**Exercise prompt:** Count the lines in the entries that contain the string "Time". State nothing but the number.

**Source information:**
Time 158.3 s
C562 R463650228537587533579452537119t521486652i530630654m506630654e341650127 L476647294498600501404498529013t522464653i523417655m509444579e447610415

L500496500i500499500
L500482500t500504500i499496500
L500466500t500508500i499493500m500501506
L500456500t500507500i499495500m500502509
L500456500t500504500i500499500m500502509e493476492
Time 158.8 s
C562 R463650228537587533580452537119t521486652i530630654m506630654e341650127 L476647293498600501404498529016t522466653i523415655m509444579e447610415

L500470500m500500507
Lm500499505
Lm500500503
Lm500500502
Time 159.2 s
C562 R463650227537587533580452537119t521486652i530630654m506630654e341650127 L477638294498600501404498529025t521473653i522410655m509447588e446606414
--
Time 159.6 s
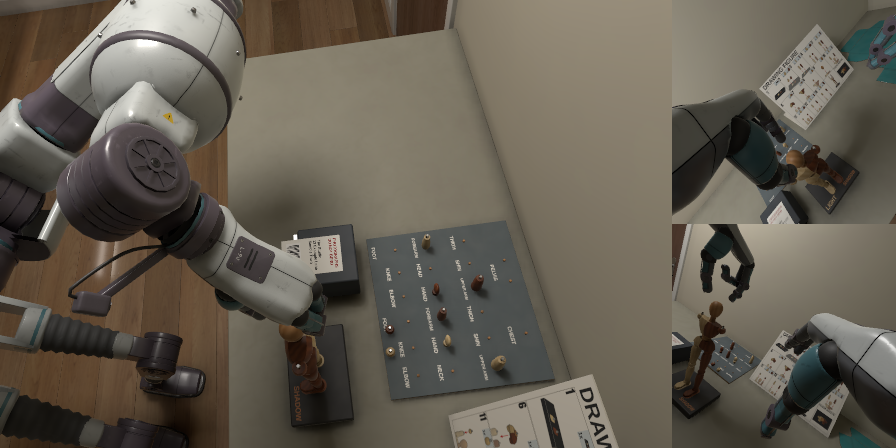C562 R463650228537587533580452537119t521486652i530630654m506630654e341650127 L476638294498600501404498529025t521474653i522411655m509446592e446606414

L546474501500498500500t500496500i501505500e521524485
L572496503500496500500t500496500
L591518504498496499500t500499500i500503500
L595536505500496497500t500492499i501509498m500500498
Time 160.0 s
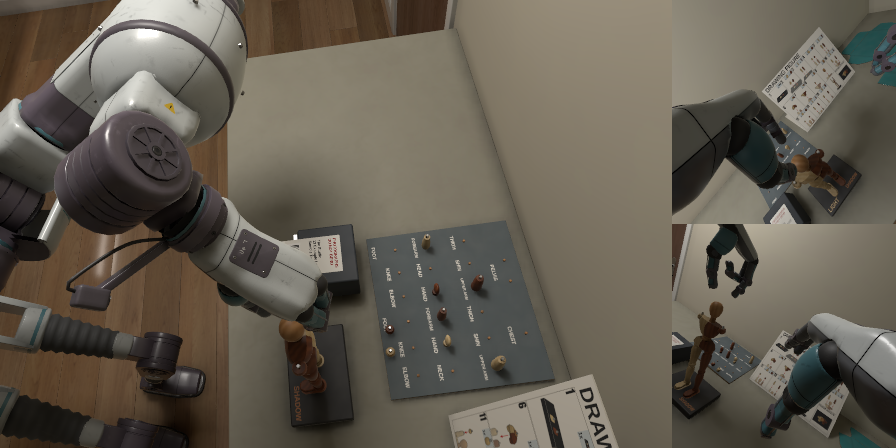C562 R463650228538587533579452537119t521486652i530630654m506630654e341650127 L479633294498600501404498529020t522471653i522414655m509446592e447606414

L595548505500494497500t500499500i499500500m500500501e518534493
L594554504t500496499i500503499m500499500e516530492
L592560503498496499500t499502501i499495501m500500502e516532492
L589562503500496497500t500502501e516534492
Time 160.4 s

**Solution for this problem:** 6